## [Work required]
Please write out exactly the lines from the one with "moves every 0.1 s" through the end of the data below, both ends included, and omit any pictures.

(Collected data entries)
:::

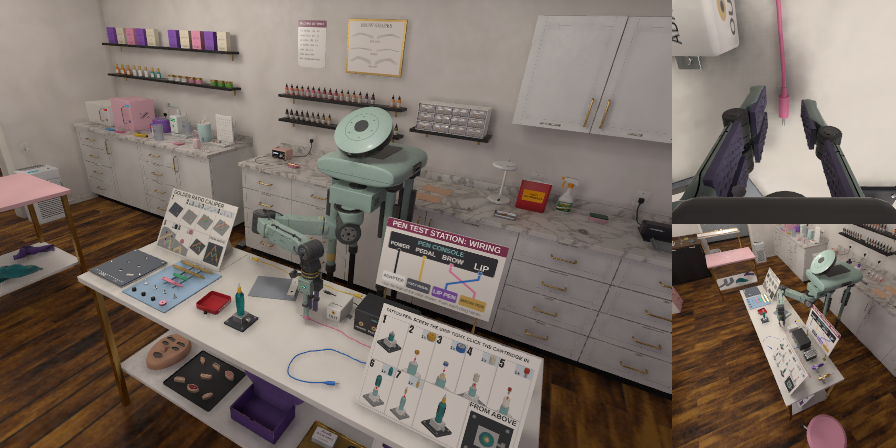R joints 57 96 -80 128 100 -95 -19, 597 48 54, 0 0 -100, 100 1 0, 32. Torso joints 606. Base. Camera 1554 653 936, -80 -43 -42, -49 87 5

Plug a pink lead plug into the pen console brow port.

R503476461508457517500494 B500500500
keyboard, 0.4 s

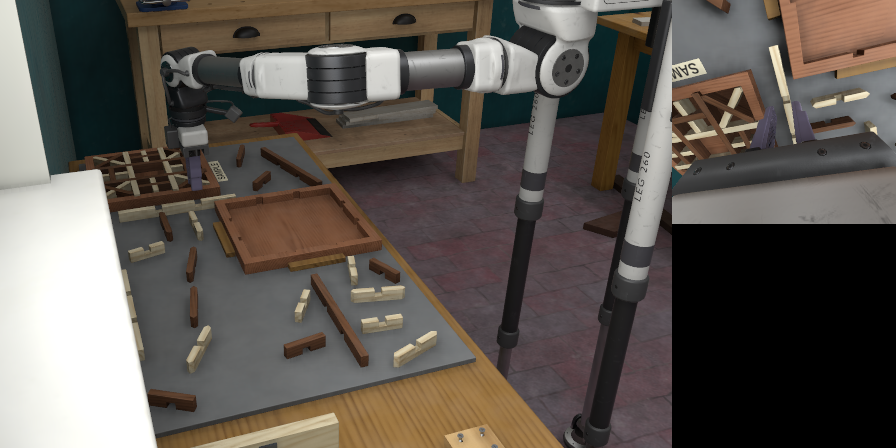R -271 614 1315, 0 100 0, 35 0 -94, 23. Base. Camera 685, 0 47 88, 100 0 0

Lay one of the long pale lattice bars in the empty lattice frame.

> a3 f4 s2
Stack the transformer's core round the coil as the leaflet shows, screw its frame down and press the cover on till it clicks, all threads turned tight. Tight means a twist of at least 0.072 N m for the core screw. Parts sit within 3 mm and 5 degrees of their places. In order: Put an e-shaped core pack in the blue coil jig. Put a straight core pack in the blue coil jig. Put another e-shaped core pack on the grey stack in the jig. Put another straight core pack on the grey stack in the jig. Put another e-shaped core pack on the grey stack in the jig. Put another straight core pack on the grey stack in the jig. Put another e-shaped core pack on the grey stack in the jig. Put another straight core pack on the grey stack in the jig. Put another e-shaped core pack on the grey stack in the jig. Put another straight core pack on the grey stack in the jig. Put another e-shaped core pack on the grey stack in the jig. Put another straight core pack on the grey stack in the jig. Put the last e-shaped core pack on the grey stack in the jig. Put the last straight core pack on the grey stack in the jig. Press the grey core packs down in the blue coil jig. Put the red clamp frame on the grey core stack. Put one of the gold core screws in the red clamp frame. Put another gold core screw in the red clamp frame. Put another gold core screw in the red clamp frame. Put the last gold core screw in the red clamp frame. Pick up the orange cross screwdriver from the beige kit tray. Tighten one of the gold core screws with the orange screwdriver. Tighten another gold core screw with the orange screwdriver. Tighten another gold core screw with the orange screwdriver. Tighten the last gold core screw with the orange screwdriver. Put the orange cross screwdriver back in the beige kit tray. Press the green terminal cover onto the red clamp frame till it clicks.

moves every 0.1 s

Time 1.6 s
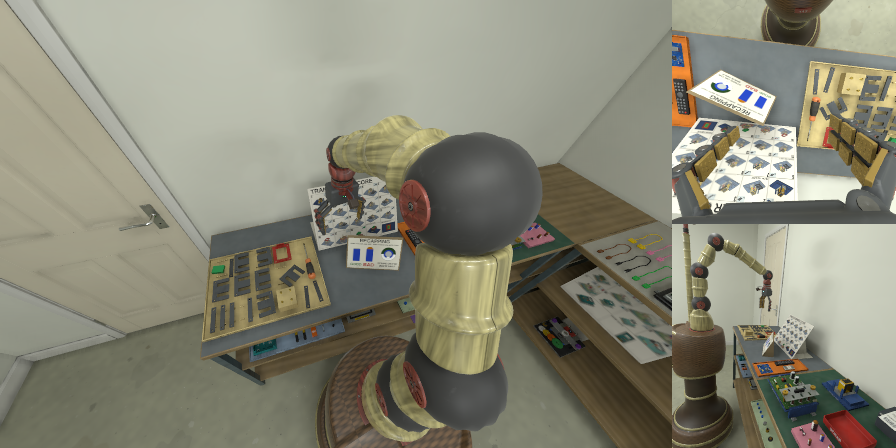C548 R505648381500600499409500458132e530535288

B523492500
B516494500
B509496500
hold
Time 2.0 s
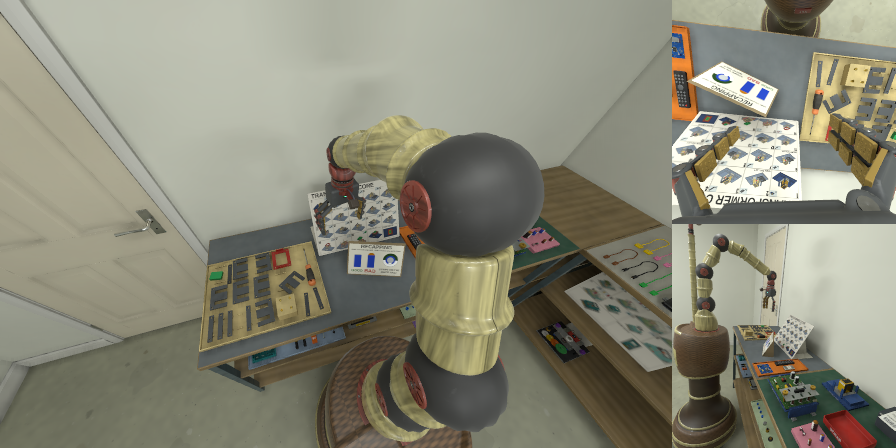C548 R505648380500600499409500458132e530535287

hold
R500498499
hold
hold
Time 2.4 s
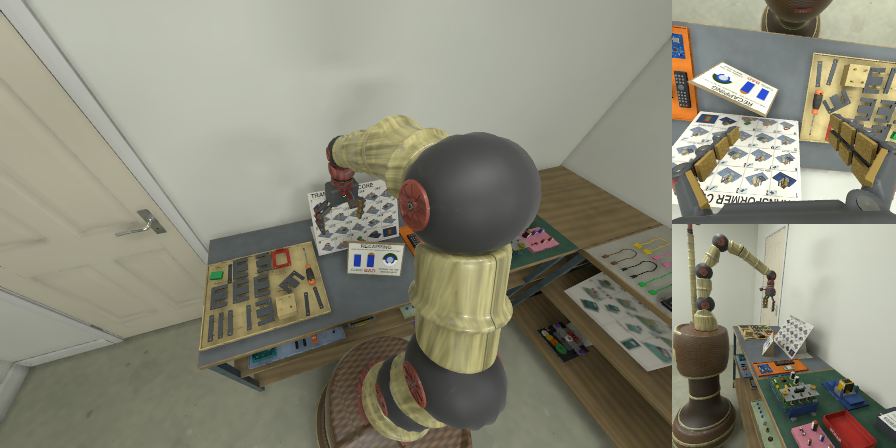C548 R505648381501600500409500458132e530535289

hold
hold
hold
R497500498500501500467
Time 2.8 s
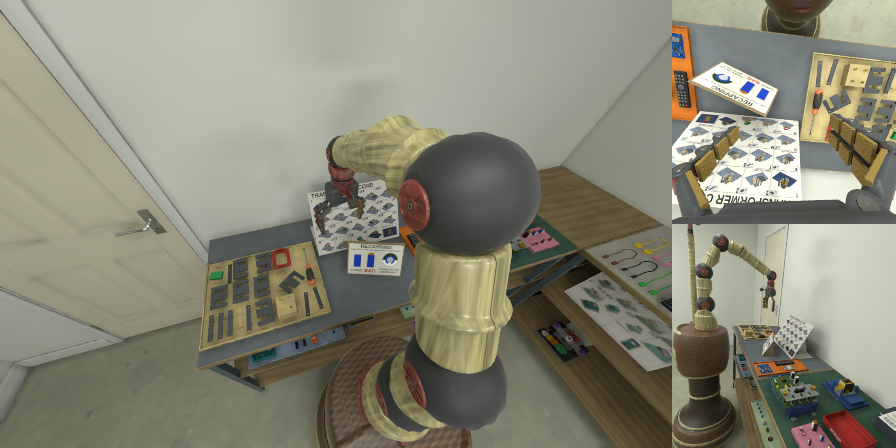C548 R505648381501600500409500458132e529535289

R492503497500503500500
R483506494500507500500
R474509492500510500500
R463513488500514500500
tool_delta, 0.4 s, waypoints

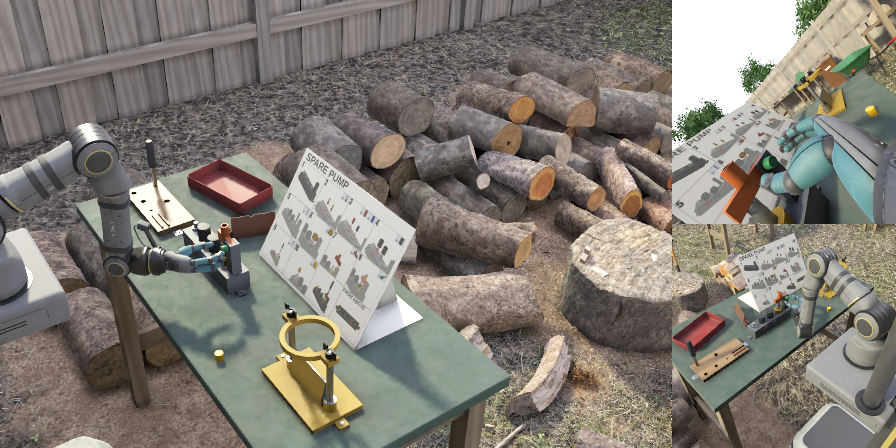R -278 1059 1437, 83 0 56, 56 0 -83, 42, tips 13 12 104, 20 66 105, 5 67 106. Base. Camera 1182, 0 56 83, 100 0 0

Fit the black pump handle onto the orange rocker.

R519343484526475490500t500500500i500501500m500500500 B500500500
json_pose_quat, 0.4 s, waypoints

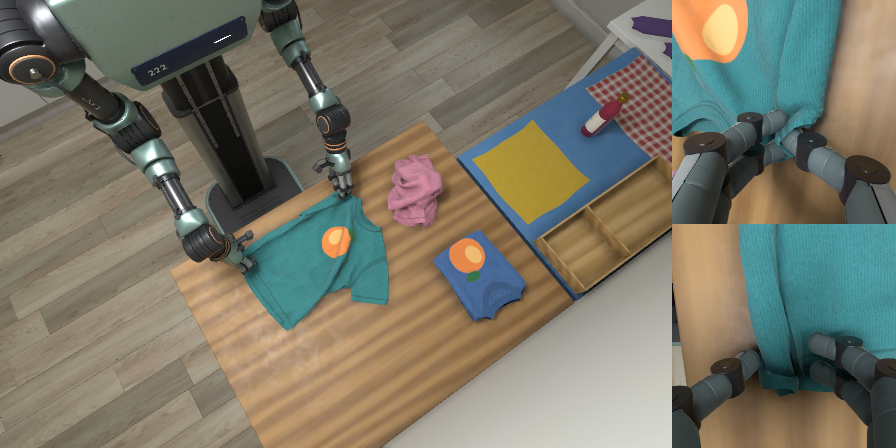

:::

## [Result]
moves every 0.1 s

Time 1.6 s
C548 R505648381500600499409500458132e530535288

B523492500
B516494500
B509496500
hold
Time 2.0 s
C548 R505648380500600499409500458132e530535287

hold
R500498499
hold
hold
Time 2.4 s
C548 R505648381501600500409500458132e530535289

hold
hold
hold
R497500498500501500467
Time 2.8 s
C548 R505648381501600500409500458132e529535289

R492503497500503500500
R483506494500507500500
R474509492500510500500
R463513488500514500500
tool_delta, 0.4 s, waypoints

R -278 1059 1437, 83 0 56, 56 0 -83, 42, tips 13 12 104, 20 66 105, 5 67 106. Base. Camera 1182, 0 56 83, 100 0 0

Fit the black pump handle onto the orange rocker.

R519343484526475490500t500500500i500501500m500500500 B500500500
json_pose_quat, 0.4 s, waypoints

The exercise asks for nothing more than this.